The readings for today’s Mass were:
A reading from the Second Epistle of St. Paul to the Corinthians
Working together, then, we appeal to you not to receive the grace of God in vain. For he says: “In an acceptable time I heard you, and on the day of salvation I helped you.” Behold, now is a very acceptable time; behold, now is the day of salvation. We cause no one to stumble in anything, in order that no fault may be found with our ministry; on the contrary, in everything we commend ourselves as ministers of God, through much endurance, in afflictions, hardships, constraints, beatings, imprisonments, riots, labors, vigils, fasts; by purity, knowledge, patience, kindness, in a holy spirit, in unfeigned love, in truthful speech, in the power of God; with weapons of righteousness at the right and at the left; through glory and dishonor, insult and praise. We are treated as deceivers and yet are truthful; as unrecognized and yet acknowledged; as dying and behold we live; as chastised and yet not put to death; as sorrowful yet always rejoicing; as poor yet enriching many; as having nothing and yet possessing all things.

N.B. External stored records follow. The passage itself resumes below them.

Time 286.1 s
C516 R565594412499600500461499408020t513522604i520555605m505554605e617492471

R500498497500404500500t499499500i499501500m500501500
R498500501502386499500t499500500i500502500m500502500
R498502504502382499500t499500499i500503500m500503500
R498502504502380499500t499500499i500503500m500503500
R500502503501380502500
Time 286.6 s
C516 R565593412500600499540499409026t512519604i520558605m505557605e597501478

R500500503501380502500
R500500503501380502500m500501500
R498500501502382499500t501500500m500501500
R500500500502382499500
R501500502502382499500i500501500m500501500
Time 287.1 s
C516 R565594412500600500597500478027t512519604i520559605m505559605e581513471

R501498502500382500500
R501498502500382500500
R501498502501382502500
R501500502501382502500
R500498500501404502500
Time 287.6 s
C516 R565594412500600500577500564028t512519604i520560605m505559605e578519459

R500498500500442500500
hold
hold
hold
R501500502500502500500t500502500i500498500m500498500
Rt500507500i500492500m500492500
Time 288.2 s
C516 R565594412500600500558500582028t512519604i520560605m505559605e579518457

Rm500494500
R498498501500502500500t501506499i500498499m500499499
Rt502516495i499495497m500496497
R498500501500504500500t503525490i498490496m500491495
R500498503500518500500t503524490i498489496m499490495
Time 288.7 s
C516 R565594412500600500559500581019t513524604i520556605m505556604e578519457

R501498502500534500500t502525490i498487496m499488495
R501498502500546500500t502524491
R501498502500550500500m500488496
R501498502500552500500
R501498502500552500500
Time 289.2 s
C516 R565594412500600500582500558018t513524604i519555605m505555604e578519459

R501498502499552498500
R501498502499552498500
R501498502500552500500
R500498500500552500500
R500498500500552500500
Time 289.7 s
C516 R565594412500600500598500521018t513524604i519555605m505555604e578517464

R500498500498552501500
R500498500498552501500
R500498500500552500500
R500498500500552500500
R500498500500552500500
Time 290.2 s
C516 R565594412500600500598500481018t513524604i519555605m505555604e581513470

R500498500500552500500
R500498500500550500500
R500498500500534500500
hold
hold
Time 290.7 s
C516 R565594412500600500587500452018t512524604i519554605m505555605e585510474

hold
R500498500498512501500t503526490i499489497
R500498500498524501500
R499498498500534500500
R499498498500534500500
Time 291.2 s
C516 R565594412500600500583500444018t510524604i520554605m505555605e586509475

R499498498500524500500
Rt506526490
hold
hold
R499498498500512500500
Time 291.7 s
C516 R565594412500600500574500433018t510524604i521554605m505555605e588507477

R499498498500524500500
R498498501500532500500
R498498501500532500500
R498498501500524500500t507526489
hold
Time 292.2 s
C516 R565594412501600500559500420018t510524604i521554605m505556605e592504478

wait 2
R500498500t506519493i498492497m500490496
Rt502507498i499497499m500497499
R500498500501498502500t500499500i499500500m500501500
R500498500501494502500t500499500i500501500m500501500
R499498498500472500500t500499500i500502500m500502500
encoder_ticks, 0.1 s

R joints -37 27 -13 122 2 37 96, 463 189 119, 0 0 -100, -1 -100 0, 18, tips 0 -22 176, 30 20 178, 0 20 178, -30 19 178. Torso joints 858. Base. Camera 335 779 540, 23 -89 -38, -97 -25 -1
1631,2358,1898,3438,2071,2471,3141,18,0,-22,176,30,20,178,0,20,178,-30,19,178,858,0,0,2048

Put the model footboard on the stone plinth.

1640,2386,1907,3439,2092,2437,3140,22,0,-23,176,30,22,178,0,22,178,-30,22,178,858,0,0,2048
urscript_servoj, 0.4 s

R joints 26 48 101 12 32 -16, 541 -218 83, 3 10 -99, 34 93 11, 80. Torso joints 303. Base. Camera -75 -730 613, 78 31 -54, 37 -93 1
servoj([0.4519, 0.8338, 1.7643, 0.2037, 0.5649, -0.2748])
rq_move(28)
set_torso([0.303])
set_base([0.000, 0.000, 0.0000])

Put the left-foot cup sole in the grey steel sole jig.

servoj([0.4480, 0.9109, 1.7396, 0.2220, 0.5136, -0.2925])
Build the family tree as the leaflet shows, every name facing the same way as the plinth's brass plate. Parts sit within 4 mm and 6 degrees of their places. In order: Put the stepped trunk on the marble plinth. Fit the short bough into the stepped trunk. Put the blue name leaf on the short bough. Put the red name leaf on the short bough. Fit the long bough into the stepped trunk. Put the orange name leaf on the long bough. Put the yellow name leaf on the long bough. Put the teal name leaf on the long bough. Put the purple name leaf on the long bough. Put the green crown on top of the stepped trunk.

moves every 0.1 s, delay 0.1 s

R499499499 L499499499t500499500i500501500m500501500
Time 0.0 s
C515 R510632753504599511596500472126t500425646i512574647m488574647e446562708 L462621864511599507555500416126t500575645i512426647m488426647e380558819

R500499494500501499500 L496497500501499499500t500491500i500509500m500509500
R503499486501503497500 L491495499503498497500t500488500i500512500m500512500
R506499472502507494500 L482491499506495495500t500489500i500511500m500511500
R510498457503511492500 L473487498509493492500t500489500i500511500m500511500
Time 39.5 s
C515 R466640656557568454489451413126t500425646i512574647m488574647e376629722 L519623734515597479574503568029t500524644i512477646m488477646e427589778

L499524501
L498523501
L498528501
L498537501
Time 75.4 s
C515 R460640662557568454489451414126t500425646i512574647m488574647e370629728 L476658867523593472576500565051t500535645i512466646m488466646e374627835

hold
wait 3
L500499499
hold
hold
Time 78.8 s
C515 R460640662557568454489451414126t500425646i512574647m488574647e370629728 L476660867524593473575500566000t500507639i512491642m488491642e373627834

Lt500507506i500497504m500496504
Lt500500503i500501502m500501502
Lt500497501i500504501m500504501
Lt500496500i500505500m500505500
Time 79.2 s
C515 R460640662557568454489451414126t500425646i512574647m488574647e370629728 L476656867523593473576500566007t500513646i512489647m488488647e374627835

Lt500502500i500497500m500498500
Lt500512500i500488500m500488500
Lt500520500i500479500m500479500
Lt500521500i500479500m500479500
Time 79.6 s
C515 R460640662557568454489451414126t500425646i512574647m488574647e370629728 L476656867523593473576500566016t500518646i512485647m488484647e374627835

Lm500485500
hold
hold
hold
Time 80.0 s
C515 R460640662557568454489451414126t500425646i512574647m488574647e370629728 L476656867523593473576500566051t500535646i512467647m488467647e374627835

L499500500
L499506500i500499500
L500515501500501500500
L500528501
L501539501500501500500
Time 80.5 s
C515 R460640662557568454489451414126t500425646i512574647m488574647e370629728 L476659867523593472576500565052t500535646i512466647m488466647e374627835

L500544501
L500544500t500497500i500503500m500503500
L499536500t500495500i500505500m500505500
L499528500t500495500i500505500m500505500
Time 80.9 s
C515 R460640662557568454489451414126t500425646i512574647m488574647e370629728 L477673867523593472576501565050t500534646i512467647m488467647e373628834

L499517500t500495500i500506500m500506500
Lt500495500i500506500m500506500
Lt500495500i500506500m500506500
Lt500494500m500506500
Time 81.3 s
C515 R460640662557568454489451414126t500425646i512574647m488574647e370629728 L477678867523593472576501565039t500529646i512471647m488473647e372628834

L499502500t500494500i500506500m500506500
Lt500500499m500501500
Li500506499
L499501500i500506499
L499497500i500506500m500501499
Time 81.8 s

The continuation of the Gospel according to St. Matthew
Then Jesus was led by the Spirit into the desert to be tempted by the devil. He fasted for forty days and forty nights, and afterwards he was hungry. The tempter approached and said to him, “If you are the Son of God, command that these stones become loaves of bread.” He said in reply, “It is written: ‘One does not live by bread alone, but by every word that comes forth from the mouth of God.’” Then the devil took him to the holy city, and made him stand on the parapet of the temple, and said to him, “If you are the Son of God, throw yourself down. For it is written: ‘He will command his angels concerning you’ and ‘with their hands they will support you, lest you dash your foot against a stone.’” Jesus answered him, “Again it is written, ‘You shall not put the Lord, your God, to the test.’” Then the devil took him up to a very high mountain, and showed him all the kingdoms of the world in their magnificence, and he said to him, “All these I shall give to you, if you will prostrate yourself and worship me.” At this, Jesus said to him, “Get away, Satan! It is written: ‘The Lord, your God, shall you worship and him alone shall you serve.’” Then the devil left him and, behold, angels came and ministered to him.